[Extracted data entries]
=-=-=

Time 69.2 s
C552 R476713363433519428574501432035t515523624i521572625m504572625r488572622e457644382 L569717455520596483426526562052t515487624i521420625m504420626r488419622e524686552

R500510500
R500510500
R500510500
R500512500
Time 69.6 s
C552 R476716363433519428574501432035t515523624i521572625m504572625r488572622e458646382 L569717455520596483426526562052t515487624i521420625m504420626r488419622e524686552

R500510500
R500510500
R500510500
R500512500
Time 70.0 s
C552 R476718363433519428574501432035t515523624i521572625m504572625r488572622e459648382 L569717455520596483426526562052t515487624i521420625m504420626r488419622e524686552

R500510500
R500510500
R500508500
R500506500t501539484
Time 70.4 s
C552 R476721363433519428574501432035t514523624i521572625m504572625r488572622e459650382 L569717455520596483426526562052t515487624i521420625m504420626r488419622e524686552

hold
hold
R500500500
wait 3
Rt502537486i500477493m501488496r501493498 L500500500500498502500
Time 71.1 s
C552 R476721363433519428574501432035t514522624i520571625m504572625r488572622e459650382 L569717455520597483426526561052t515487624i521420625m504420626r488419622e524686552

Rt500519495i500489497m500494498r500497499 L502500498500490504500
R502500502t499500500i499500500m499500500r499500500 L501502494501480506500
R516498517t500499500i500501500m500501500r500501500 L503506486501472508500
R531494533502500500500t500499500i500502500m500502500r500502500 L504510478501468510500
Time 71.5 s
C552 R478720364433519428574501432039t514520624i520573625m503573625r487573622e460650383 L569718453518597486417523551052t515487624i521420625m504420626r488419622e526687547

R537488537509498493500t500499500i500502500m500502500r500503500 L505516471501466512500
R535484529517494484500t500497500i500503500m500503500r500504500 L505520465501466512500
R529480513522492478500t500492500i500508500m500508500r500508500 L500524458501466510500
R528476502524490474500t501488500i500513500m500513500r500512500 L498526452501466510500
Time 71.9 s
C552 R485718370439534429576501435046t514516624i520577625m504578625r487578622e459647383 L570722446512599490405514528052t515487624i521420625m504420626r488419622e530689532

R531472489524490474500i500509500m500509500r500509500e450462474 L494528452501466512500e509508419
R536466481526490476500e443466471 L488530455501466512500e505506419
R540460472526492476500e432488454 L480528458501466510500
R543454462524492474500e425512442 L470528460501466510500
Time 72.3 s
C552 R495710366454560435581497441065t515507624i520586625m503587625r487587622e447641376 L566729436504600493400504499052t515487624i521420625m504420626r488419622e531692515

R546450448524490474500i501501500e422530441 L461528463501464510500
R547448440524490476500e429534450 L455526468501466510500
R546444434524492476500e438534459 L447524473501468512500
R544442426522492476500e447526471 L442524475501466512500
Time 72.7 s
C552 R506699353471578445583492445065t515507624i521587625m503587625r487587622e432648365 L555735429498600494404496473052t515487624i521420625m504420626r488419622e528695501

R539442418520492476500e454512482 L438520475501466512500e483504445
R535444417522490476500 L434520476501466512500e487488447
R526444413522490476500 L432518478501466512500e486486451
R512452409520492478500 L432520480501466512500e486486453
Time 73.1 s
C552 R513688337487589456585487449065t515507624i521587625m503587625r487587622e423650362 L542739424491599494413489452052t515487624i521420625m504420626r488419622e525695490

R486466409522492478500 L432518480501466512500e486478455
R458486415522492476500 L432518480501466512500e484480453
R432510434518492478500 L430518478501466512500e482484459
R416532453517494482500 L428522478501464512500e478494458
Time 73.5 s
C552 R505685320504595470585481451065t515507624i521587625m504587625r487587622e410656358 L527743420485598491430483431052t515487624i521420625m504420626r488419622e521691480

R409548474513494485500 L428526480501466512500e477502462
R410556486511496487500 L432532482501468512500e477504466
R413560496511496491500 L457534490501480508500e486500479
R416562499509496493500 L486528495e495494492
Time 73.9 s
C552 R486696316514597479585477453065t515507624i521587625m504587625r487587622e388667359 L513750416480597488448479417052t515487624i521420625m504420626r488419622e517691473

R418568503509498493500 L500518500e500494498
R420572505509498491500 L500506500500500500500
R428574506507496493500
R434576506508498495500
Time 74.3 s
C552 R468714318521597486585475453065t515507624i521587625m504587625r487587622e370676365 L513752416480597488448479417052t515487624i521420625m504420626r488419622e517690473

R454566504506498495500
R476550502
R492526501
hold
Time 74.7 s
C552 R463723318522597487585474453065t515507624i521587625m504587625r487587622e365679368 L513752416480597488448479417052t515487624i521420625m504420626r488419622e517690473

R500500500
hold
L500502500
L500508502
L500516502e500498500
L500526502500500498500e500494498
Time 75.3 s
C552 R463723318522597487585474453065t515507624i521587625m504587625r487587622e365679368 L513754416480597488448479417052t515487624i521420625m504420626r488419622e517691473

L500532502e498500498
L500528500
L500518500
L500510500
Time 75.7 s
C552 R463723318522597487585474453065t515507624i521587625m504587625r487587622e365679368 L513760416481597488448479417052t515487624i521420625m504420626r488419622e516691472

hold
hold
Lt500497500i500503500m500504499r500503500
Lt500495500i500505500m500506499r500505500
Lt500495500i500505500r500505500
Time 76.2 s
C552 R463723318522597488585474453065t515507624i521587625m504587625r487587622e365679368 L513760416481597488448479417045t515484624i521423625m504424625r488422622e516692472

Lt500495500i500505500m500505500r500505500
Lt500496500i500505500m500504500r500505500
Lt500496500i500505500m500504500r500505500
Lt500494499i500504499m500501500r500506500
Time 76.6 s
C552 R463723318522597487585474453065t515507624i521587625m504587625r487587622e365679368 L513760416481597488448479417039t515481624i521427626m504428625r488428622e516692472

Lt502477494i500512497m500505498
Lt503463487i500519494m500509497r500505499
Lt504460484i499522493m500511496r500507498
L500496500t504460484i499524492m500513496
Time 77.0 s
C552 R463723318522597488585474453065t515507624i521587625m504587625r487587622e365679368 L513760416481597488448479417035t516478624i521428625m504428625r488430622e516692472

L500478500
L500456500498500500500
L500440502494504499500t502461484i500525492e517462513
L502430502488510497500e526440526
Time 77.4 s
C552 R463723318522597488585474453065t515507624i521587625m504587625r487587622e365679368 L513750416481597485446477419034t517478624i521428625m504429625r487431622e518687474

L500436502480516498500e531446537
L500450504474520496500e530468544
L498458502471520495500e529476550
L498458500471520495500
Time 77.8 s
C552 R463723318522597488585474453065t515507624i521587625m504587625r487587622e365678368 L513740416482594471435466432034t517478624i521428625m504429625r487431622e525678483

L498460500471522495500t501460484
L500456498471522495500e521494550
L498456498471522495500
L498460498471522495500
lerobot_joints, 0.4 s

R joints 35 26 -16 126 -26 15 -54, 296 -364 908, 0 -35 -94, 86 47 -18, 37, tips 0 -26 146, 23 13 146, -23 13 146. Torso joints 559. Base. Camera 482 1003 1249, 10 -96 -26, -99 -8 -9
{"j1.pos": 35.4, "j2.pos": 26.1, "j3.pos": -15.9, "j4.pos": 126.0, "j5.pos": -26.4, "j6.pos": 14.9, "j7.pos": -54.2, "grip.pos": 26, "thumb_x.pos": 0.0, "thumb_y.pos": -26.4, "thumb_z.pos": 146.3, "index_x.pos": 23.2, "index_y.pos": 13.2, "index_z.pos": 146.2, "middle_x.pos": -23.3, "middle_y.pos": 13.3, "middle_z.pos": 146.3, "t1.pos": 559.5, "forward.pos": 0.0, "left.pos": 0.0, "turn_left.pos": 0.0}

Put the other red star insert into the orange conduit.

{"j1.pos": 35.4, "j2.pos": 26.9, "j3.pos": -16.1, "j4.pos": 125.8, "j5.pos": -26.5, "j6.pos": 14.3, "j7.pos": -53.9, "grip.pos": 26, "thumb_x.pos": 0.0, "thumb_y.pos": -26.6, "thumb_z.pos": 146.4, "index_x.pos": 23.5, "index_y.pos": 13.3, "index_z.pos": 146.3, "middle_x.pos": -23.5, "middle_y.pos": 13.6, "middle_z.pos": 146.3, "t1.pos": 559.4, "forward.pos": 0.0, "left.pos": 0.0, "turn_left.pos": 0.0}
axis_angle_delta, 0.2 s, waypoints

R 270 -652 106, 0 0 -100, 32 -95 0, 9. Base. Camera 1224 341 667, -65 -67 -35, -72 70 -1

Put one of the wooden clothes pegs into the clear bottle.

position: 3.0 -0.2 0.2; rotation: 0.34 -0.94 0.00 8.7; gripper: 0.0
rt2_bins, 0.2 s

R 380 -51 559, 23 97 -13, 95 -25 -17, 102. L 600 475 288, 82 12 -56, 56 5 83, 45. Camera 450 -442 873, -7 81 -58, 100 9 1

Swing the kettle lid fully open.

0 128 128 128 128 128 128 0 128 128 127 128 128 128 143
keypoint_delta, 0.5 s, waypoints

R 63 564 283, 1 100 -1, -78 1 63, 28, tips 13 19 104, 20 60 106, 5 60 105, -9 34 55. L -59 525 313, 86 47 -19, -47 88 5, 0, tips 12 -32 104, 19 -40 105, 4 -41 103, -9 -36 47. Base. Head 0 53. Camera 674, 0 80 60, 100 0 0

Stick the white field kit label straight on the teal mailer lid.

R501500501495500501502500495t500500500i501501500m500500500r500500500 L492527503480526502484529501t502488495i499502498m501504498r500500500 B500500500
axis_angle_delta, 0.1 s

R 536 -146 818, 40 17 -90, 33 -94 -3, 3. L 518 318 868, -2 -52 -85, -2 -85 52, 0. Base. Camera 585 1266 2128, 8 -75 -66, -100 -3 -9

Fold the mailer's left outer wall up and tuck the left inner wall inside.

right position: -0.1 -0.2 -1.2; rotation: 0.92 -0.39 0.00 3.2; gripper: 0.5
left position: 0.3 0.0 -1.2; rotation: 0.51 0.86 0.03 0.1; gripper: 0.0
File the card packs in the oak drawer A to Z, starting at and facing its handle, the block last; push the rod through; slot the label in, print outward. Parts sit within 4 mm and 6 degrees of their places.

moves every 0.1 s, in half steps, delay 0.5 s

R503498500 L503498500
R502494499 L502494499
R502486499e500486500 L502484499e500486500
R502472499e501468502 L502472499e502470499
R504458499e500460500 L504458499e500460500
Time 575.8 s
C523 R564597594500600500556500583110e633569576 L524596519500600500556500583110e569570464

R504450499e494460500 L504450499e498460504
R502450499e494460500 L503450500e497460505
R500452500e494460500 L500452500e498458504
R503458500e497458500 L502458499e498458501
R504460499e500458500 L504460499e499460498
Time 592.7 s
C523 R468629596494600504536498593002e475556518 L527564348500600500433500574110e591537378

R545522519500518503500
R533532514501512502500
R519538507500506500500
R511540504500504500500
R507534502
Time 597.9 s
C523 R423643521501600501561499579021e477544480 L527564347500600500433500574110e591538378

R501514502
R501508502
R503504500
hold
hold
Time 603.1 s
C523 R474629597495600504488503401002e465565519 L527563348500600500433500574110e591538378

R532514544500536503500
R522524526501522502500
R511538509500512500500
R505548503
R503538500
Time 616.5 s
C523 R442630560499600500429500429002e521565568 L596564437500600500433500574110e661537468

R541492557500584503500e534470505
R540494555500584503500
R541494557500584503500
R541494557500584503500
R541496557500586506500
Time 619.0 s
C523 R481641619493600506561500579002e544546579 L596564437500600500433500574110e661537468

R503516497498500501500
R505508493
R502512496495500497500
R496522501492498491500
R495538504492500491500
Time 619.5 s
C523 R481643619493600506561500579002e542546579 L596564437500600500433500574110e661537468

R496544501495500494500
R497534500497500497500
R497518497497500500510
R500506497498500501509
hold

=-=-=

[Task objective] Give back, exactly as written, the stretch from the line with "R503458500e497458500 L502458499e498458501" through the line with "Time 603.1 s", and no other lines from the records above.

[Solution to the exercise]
R503458500e497458500 L502458499e498458501
R504460499e500458500 L504460499e499460498
Time 592.7 s
C523 R468629596494600504536498593002e475556518 L527564348500600500433500574110e591537378

R545522519500518503500
R533532514501512502500
R519538507500506500500
R511540504500504500500
R507534502
Time 597.9 s
C523 R423643521501600501561499579021e477544480 L527564347500600500433500574110e591538378

R501514502
R501508502
R503504500
hold
hold
Time 603.1 s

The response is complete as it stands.